Já quanto à finalidade, a CES teve como objetivo, lê-se no acórdão, “exigir aos beneficiários atuais da segurança social um contributo ao financiamento do sistema num período de emergência económico-financeira”. Nesse período de “excecionalidade financeira” e de “desequilíbrio orçamental que levou à assunção de compromissos internacionais e europeus”, a CES “constitui uma medida de caráter excecional que, entre outras medidas, visa ultrapassar a gravidade daquela situação”. Agora, a situação está ultrapassada com o fim do memorando, pelo que a finalidade da CES, acabou. Mas não da Contribuição de Sustentabilidade.
Para essa, a justificação do Governo, no diploma aprovado e que está em Belém para ser enviado para fiscalização preventiva pelo Constitucional, foi diferente. Começando pelo nome. Para o Executivo, o novo corte da Contribuição de Sustentabilidade justifica-se sobretudo para garantir a “sustentabilidade” do próprio sistema de pensões.
3 – “Não é sacrifício excessivo e desrazoável” – Os juízes fazem contas e chegaram a uma conclusão no mundo da matemática: “Os valores da contribuição a que ficam sujeitas as pensões até agora isentas não atingem, em si mesmo e em montante absoluto, expressão muito avultada“. Até abril estavam isentos deste corte os pensionistas que recebiam pensões entre 1.000 e os 1.350 euros. A partir de então, a CES agravada, acreditam os juízes, apesar de ser mais agressiva do que a anterior, não justificou o chumbo e concluem:
“É de aceitar que a prestação mensal exigida aos beneficiários da segurança social atingidos pelo alargamento da base de incidência da CES, pela temporalização das normas que lhe dão suporte e pelos objetivos que visa prosseguir, não constitui um sacrifício particularmente excessivo e desrazoável, que importe violação do princípio da proporcionalidade constitucionalmente censurável”

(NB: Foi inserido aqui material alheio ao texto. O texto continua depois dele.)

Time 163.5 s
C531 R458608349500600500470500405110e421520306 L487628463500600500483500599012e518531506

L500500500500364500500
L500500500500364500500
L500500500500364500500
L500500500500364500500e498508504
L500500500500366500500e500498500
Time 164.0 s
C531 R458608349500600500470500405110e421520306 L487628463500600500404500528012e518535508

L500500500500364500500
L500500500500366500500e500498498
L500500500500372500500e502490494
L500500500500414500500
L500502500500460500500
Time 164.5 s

E no campo dos valores, a Contribuição de Sustentabilidade, apesar de ser duradoura, tem taxas mais baixas: em vez de 3,5%, a taxa base passa a 2% para pensões até 2.000 euros, de 2% a 3,5% nas pensões entre 2.000 euros e 3.500 euros e de 3,5% para pensões de acima desse valor.

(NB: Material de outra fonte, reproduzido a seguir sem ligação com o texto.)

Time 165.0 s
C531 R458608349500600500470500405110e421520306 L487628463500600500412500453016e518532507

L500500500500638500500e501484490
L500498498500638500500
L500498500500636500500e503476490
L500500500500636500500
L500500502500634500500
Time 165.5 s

Além disso, 0s juízes até elogiam a nova CES quando comparada com a medida que ela substituiu – a convergência dos sistemas de pensões, que na prática significava um corte de 10% nas pensões da Caixa Geral de Aposentações (CGA). É referido no acórdão que, tendo em vista que o Governo tinha de “colmatar o impacto negativo no orçamento da CGA de 395 milhões de euros”, até teve um “sentido redistributivo”. E porquê? Porque aquele montante passou a sair de dois lados: 174 milhões de euros “provenientes dos beneficiários atuais do sistema de pensões” e 220,8 milhões de euros dos impostos através de “transferências do Orçamento de Estado, o que corresponde a cerca de 56% daquela compensação”.

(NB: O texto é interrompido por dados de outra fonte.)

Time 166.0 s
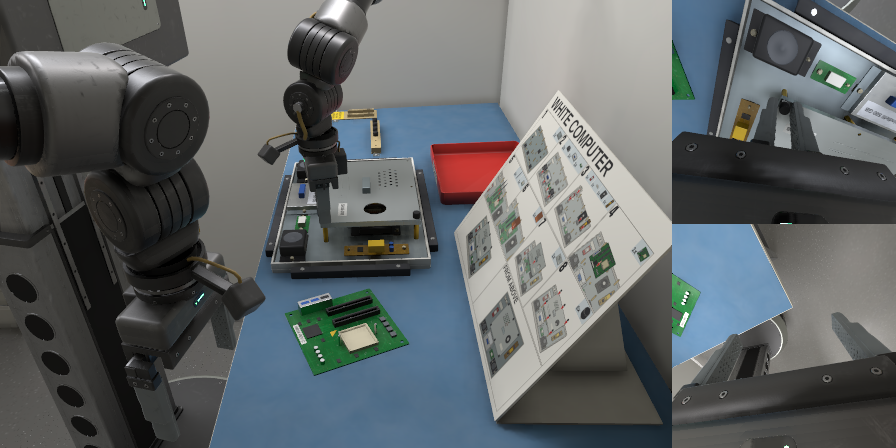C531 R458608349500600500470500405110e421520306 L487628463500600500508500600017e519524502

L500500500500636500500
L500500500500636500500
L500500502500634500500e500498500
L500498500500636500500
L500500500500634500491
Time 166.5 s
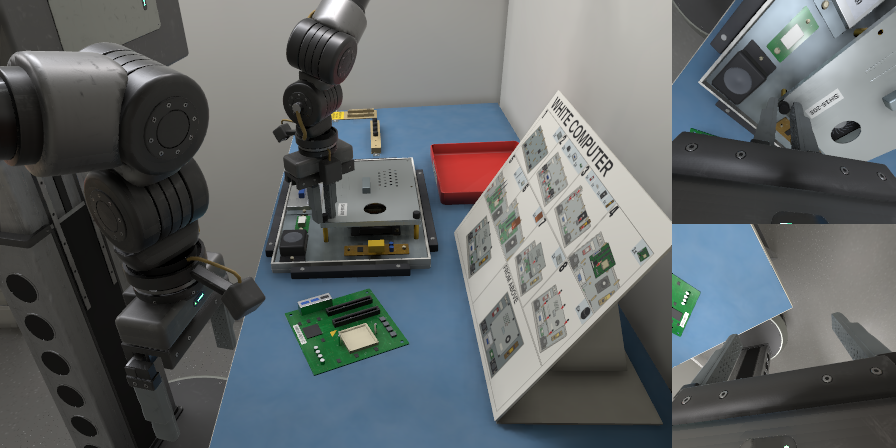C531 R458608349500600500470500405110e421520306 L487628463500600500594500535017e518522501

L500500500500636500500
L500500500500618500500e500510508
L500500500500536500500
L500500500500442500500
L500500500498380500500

E é neste ponto que o acórdão do TC pode deixar uma luz para aquela que pode ser a avaliação que vai fazer da Contribuição de Sustentabilidade. É que esta faz a mesma coisa: vai buscar parte aos pensionistas e parte aos impostos. Isto porque a Contribuição de Sustentabilidade faz parte de um pacote alargado que vai buscar dinheiro ao universo alargado dos contribuintes: através do aumento do IVA em 0,25 pontos percentuais (para 23,25%) e aos trabalhadores através do aumento da taxa social única em 0,2 pontos percentuais (para 11,2%).
A favor desta visão, os juízes lembram no acórdão que tendo em conta as características do nosso sistema, “previdencial”, ele é baseado no princípio “contributivo ou de autofinanciamento”. E por isso, para responder a esse princípio, “a generalidade dos contribuintes é convocada, através dos impostos, a contribuir para o financiamento do sistema” e remata:
“Não é excessivo ou desproporcional que alguns dos beneficiários, que nunca foram sujeitos à CES, possam também contribuir para aquele financiamento, sobretudo numa situação de urgência financeira”.